Воин, облаченный в железо и с ног до головы измазанный кровью. Его окутывало сияние мертвых сингулярностей и погибших звезд, тошнотворный свет вытекал из сочленений и трещин в расколотом доспехе. Вокруг завывающего непостижимого лица резко выделялись пепельные локоны, а из спины росли костяные крылья падальщика, борясь с восходящим потоком отравленного воздуха.
Каждое перо крыльев было пропитано оскверненной кровью, ее потоки тянулись за ним в новую бурю. Вопящий красный ангел приближался к нему. Охваченный ненавистным упреком и обвинением.
Он знал, что эта ненависть заслуженна. В своих сердцах он знал это без сомнений и компромиссов. Крики ужасной боли полоснули его душу, подогревая рост черной и красной теней.
Он не мог остановить падение. Они падали, кружась, рядом друг с другом, столкновения было не избежать. И в этот миг их взгляды встретились.
Он увидел страх и ненависть и другие более темные эмоции.
Он увидел Красного Ангела…
Глаза примарха резко открылись, и если Азкаэллон или другой сангвинарный гвардеец в этот самый момент посмотрели бы на него, то уловили бы едва заметное выражение, которое исказило прекрасные черты.
Ангел сконцентрировался, и его безупречное чувство времени сказало ему, что между тем, как он закрыл глаза и снова открыл их, прошли считанные мгновения. Самое большее — несколько секунд, но линейное время ничего не значило во снах и в варпе. В этом оба этих мира были сходны. Сангвиний не в первый раз задумался, насколько близкой была связь между царством снов и имматериумом.
Сон. Не было совпадения в том, что он пришел к нему здесь и сейчас, вне обычного режима медитации и размышления. Они находились глубоко в варп-пространстве, окруженные со всех сторон растущими грозовыми фронтами призрачной энергии. Навигаторы легиона старались изо всех сил, направляя флот на такое огромное трансгалактическое расстояние, а нестабильный характер эфирного царства не помогал делу.

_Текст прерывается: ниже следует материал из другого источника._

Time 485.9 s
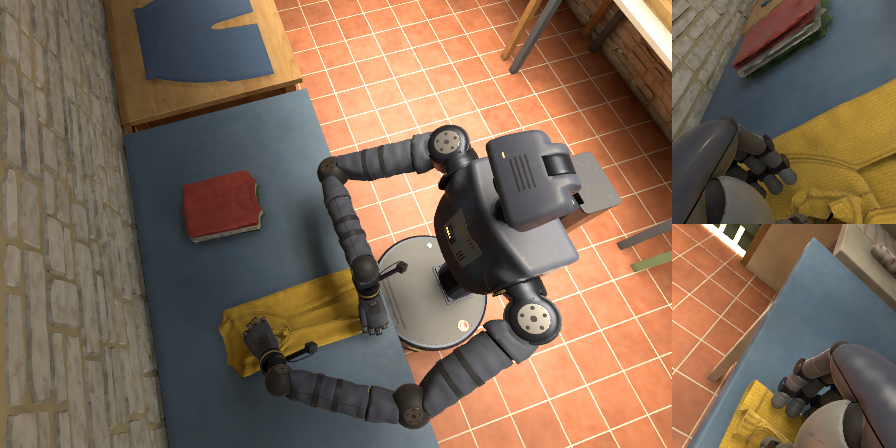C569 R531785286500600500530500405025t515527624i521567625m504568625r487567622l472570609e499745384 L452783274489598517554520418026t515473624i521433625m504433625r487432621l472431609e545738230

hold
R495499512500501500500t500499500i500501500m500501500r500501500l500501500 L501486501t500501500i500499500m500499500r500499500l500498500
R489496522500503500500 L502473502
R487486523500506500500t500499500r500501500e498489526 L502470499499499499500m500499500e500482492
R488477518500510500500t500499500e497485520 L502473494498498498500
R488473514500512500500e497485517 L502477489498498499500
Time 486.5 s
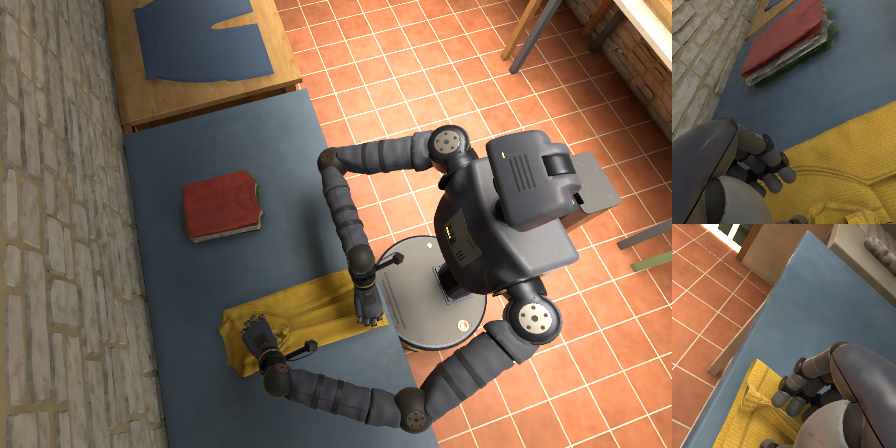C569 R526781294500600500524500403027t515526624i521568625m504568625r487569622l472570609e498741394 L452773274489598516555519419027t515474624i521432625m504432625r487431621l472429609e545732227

На краткий миг Ангела охватила печаль, а возможно, и ярость, и сжатые кулаки расслабились. В конце концов, командир гвардии почувствовал что-то и поднял голову, на лице появилось недоумение.
— Милорд?
— Сколько еще? — Сангвиний наклонился вперед на своем троне управления и указал на иллюминаторы, предотвращая дальнейшие вопросы.

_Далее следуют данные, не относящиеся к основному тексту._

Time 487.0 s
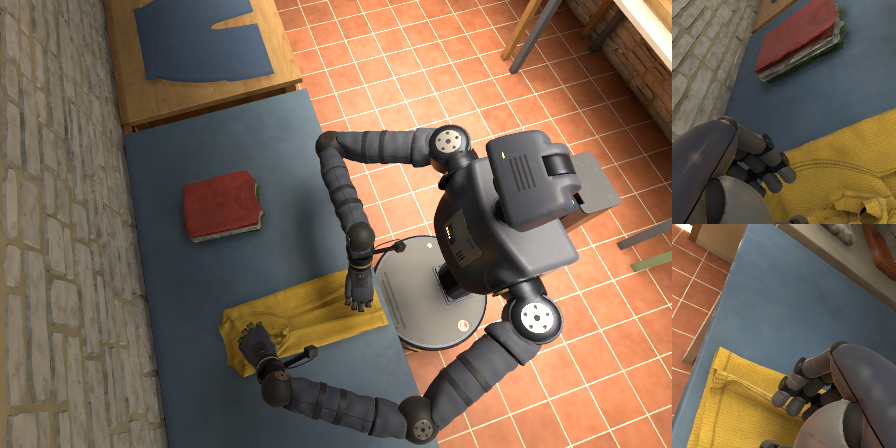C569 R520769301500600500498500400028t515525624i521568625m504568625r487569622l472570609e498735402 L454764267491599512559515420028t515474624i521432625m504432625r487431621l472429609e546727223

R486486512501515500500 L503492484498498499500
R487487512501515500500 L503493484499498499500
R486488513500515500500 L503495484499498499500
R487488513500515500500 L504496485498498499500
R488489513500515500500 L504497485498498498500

Дальняя наклонная стена зала была частью огромной верхней башни «Красной слезы», а через громадный купол из бронестекла и рифленой пластали открывался вид на космос. По другую сторону прозрачного барьера, за сияющей оболочкой полей Геллера боевой баржи вечно бурлил и кипел океан безумия, набрасываясь на корабли огромного флота, которые пересекали его владения.